Will the REAL DefinitionS of UC Stand Up: 6 Perspectives For A Single Definition

David A. Zimmer

David A. Zimmer, PMP
Chief of Staff
American Eagle Group



In a recent article by a colleague titled “Will the REAL Definition of Unified Communications Please Stand Up,” Blair Pleasant offered a definition of unified communications. Overall, I felt the definition provided insight and was comprehensive from a technical perspective. She included the many “moving” parts, the technical components, needed to support a unified communications (UC) infrastructure.

Ms. Pleasant’s real premise of the article was to provide that one definition we can use to effectively describe UC – the “elevator speech” of UC. This is a goal another colleague Art Rosenberg and I have attempted many times over the past decade since we coined the term “unified communications.” No matter what we developed, I always felt short-changed, incomplete, not totally satisfied.

After reading Ms. Pleasant’s article and talking with Art, I came upon the root issue to this lacking definition. We typically attempt to define UC from one perspective which leaves the other perspectives dangling. UC is a rapidly moving, and yet frustratingly slow, whirlwind of needs, wants and whims. A need to one person is simply a whim to another. So, to pin a single definition on UC is fruitless. As soon as we are satisfied with the definition, it is out
moded, just as a PC purchased yesterday is obsolete.

A Departure From UC

Back in 2002 or 2003, I took a departure from the UC market to provide training and consulting to companies in the area of project management and IT service management. Over the past several years, I have trained thousands in industry-standard project management methodologies and proper MS Project use. During these seminars, I refered to unified communications. I’ve learned, based upon the person’s job description, their definition and understanding differs.

Rather than a single definition, I believe there is and always will be multiple definitions. The definitions result from different perspectives. I’ve captured these perspectives in what I call, the UC Cube©. It is a specialized version of the IT Cube© specific for UC although it uses the same perspectives.

What is UC Cube?

Over the years, I have been involved in many IT related projects. During that time, I have observed many perspectives to the project. Some felt the project was a raging success while others, looking at the same information, considered it a flaming failure. Why? I realized they were viewing the situation from different angles.

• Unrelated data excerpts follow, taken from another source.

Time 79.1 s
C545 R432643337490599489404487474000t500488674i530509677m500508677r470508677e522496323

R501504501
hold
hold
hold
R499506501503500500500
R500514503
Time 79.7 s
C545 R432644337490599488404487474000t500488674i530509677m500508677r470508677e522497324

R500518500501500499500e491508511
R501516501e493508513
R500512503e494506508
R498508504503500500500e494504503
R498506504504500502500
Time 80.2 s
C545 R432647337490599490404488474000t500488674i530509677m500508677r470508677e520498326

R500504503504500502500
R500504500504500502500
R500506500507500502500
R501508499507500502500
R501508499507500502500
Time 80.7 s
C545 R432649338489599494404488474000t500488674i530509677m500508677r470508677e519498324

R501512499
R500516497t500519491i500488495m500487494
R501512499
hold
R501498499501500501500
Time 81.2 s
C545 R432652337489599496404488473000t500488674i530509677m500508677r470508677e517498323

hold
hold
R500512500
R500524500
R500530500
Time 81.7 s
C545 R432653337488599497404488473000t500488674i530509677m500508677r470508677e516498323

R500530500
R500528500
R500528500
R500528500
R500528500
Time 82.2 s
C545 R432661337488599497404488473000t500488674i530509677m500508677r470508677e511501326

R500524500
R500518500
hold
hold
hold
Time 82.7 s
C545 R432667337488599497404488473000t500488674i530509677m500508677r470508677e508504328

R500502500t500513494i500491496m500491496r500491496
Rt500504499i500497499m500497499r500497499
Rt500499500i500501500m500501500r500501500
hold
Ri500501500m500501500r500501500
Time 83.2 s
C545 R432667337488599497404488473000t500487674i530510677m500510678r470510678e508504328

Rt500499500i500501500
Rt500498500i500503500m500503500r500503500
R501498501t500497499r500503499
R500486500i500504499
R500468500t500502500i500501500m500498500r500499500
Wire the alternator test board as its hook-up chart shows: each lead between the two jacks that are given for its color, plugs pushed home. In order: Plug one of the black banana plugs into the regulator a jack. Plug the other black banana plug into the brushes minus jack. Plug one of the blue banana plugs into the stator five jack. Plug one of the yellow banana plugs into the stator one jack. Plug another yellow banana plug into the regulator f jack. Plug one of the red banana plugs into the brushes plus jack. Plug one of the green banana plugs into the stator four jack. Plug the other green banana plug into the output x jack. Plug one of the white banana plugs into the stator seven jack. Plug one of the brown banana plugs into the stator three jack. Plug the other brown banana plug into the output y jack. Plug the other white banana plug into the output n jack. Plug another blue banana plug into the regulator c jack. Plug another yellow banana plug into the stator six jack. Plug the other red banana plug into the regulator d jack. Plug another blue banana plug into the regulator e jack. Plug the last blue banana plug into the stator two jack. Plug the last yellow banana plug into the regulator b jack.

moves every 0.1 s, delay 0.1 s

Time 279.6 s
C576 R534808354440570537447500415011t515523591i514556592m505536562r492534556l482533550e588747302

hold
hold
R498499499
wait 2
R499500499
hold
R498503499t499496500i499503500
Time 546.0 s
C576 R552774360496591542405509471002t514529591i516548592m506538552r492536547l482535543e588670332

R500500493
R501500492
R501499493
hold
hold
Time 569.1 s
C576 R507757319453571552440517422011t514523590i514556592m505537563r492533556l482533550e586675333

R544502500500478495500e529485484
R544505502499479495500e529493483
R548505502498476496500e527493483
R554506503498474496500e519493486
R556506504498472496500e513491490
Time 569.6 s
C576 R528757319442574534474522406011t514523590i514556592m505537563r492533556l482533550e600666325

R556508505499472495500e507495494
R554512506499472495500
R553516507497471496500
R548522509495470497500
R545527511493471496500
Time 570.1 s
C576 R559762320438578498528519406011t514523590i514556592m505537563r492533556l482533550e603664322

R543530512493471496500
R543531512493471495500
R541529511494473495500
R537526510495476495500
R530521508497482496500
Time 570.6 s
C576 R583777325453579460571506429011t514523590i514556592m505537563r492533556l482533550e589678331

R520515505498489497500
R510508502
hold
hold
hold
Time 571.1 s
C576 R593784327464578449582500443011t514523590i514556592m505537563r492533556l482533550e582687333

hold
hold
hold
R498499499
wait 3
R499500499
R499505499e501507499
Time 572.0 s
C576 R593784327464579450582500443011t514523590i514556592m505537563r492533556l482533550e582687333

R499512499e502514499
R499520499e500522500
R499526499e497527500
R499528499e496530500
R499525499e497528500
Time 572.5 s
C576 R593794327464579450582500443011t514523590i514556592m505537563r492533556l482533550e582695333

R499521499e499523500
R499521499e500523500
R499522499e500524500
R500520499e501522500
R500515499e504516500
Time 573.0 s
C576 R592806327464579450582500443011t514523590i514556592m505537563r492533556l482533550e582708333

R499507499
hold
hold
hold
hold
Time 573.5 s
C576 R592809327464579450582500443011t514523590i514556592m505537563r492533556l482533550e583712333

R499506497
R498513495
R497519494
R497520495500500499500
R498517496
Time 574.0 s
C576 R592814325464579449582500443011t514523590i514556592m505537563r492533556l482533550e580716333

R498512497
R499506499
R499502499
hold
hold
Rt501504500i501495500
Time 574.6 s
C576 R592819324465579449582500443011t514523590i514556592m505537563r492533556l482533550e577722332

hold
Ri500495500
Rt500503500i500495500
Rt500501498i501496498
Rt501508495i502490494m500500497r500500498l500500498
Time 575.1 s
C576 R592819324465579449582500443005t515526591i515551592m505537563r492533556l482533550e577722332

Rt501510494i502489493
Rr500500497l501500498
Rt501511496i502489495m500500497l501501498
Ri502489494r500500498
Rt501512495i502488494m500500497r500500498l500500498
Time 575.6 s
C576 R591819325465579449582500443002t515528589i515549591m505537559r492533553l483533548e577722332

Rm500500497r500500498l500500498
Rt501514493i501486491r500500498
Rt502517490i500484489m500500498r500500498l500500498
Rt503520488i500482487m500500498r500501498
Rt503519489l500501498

Imagine a cube – a six sided, 3D object. In the center of cube is the item of
scrutiny. Depending upon which panel I am looking through to see the item, I see another aspect, a distinct surface resulting in “seeing the same thing, but differently.”

Let’s tie this to UC.

Any IT project, and UC eventually boils to technology implementation, has six different perspectives. I make some generalities to simplify the concept. There always will be grey areas and bleed-overs to other panels, but the following descriptions will help us understand our conundrum.

Panel 1: The Technician

The technician implements, maintains and upgrades the infrastructure that supports the features and functions of the UC system. He may have insight into only one portion of the overall system. For example, he may be the MS Exchange or Domino Server guru. He may not understand or be concerned with telecom stuff.

Regardless of how narrow or expansive his technical skill set, he is the one that understands the nuts-and-bolts. He must make the adjustments necessary to keep the system alive.

His perspective is technical. His questions and concept of UC is technical.

“What components must I implement and maintain to produce UC?”

“What widgets comprise a UC infrastructure?”

“Should I support VoIP or TDM?”

“What expertise do I need or certification should I possess?”

“What training best serves this area?”

And so on.

Panel 2: The IT or Technology Management

The IT or Technology manager, while concerned with the technology and its implementation, concentrates on uptime, stability, business support, evolution to meet future needs, etc. She reads different reports and magazines than the technician. Her concern is less day-to-day operations and more focused on providing the features/functions with appropriate availability to support the organization.

The IT manager’s perspective will be technical but with a “business” flavor added.

“Which set of technology meets the greatest number of needs expressed with the greatest uptime and lowest cost?”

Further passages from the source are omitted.